1. Proteína de fusión que comprende el antígeno proteico HPV 16 E7 y la proteína M. Bovis BCG Hsp65, siendo codificada por un plásmido que se puede obtener por el siguiente proceso:

(a)

amplificar el gen de M. Bovis BCG hsp65 contenido en el plásmido RIB 1300 utilizando un cebador adaptativo que tiene la secuencia 5'-TTC GCC ATG GCC AAG ACA ATT GCG-3' y un cebador inverso que tiene la secuencia 5'-CGC TCG GAC GCT AGC TCA CAT ATG GAA ATC CAT GCC-3';

(b)

digerir el producto amplificado con NcoI y NheI;

(c)

purificar el producto amplificado;

(d)

ligar el producto amplificado a un plásmido digerido con NcoI y NheI;

(e)

amplificar el gen E7 del ADN genómico de HPV 16 contenido en el plásmido pSK/HPV16 utilizando un cebador adaptativo que tiene la secuencia 5'-CCA GCT GTA CAT ATG CAT GGA GAT-3' y un cebador inverso que tiene la secuencia 5'-AGC CAT GAA TTC TTA TGG TTT CTG-3';

(f)

digerir el producto amplificado con NdeI y EcoRI;

(g)

purificar el producto amplificado; y

(h)

ligar el producto amplificado a dicho plásmido obtenido en la etapa (d) digerido con NdeI y EcoRI.

2. Molécula de ácido nucleico que codifica la proteína de fusión de la reivindicación 1.

3. Molécula de ácido nucleico, según la reivindicación 2, que comprende además un vector de expresión.

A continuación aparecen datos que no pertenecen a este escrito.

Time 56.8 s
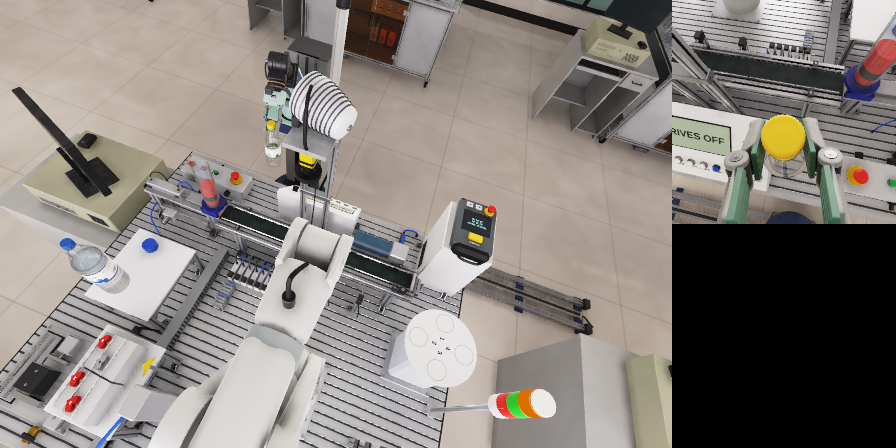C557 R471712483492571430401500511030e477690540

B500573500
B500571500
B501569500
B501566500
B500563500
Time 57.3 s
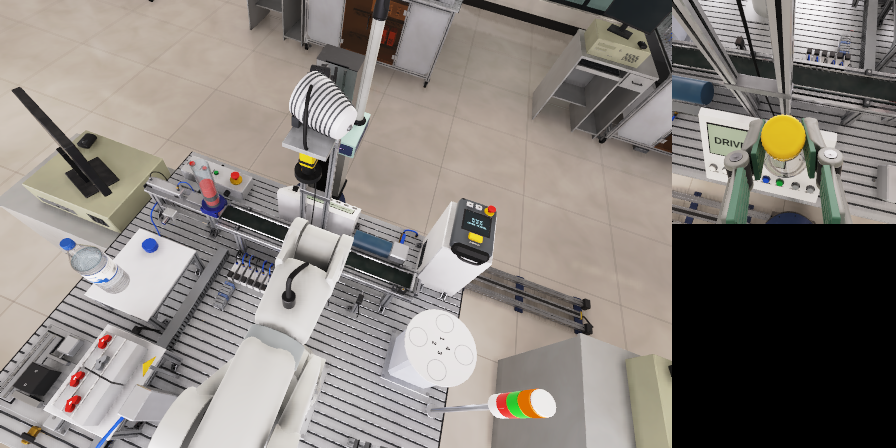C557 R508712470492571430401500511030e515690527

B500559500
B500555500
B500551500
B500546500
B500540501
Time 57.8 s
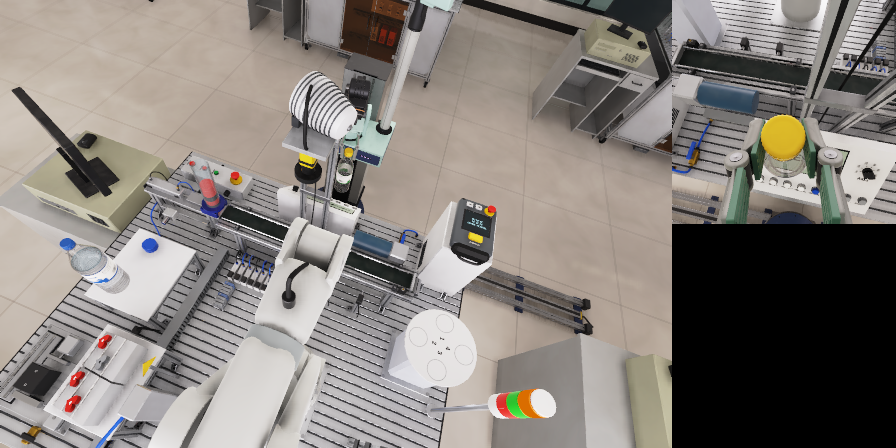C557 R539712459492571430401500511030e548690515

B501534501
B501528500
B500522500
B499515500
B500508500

4. Molécula de ácido nucleico, según la reivindicación 3, en la que el vector de expresión es un vector de adenovirus o un vector vírico adeno-asociado.

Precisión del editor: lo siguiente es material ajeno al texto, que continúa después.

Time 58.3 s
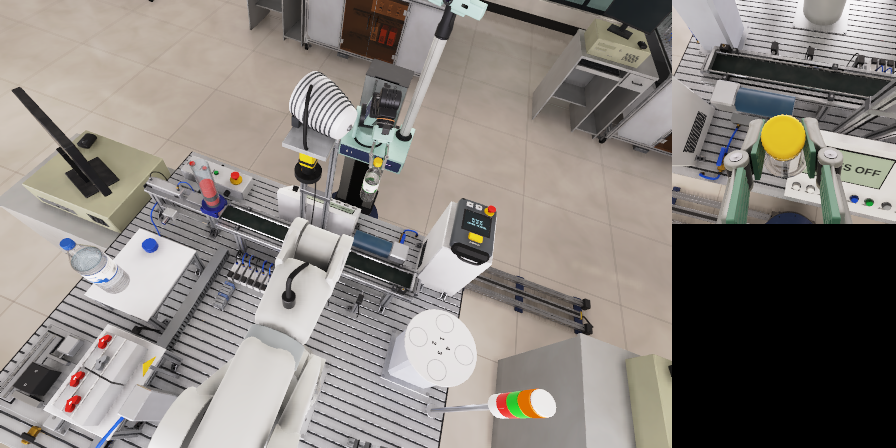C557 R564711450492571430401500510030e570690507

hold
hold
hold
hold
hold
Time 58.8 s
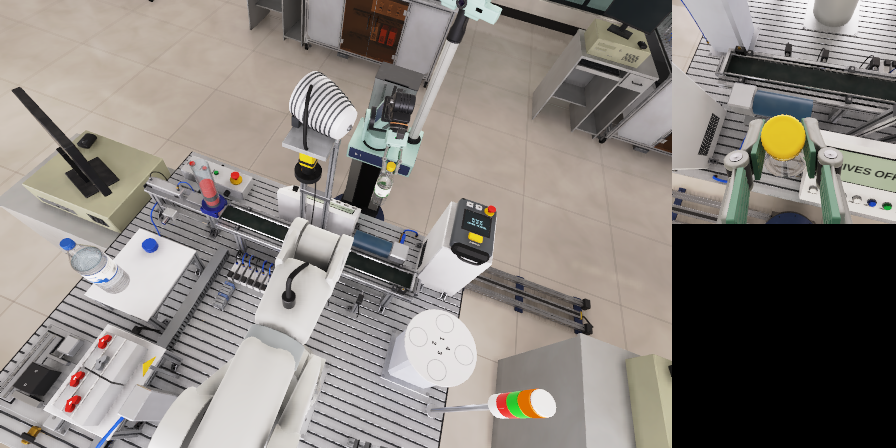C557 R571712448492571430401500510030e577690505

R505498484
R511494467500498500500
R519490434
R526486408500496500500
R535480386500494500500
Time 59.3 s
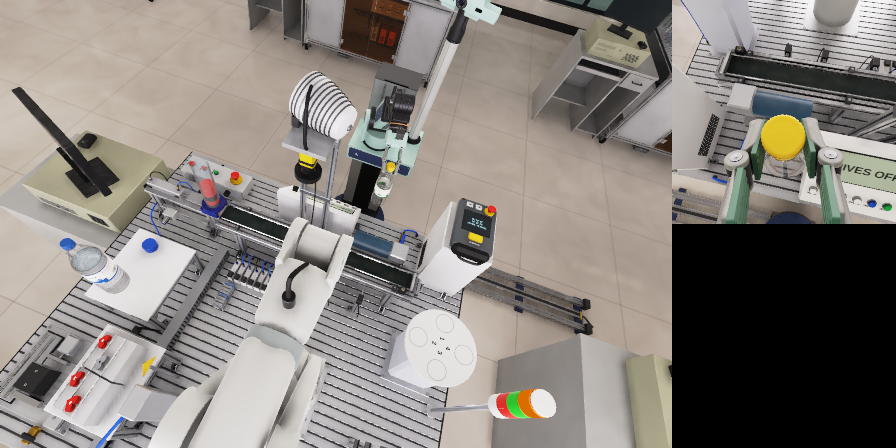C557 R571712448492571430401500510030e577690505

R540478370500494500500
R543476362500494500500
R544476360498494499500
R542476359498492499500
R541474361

5. Molécula de ácido nucleico, según la reivindicación 3, en la que el vector de expresión es un vector retrovírico.

6. Compuesto que incluye la proteína de fusión de la reivindicación 1.

7. Compuesto, según la reivindicación 6, en el que la proteína induce una respuesta inmune celular.

8. Compuesto, según la reivindicación 6, en el que la proteína induce una respuesta inmune humoral.

9. Compuesto, según la reivindicación 6, que comprende además un coadyuvante, un tensoactivo, un excipiente, un portador o un diluyente.

10. Compuesto, según la reivindicación 6, para inducir una respuesta inmune contra el antígeno de la proteína HPV.

11. Utilización del compuesto de la reivindicación 6, para la fabricación de un medicamento para inducir respuesta inmune contra un antígeno de la proteína HPV.

12. Compuesto que comprende un vector de expresión para inducir una respuesta inmune contra un antígeno de la proteína HPV 16 E7, en el que el vector de expresión comprende una secuencia que codifica la proteína de fusión de la reivindicación 1.

13. Compuesto, según la reivindicación 12, en el que el vector de expresión es un vector de adenovirus o un vector vírico adeno-asociado.

14. Compuesto, según la reivindicación 12, en el que el vector de expresión es un vector retrovírico.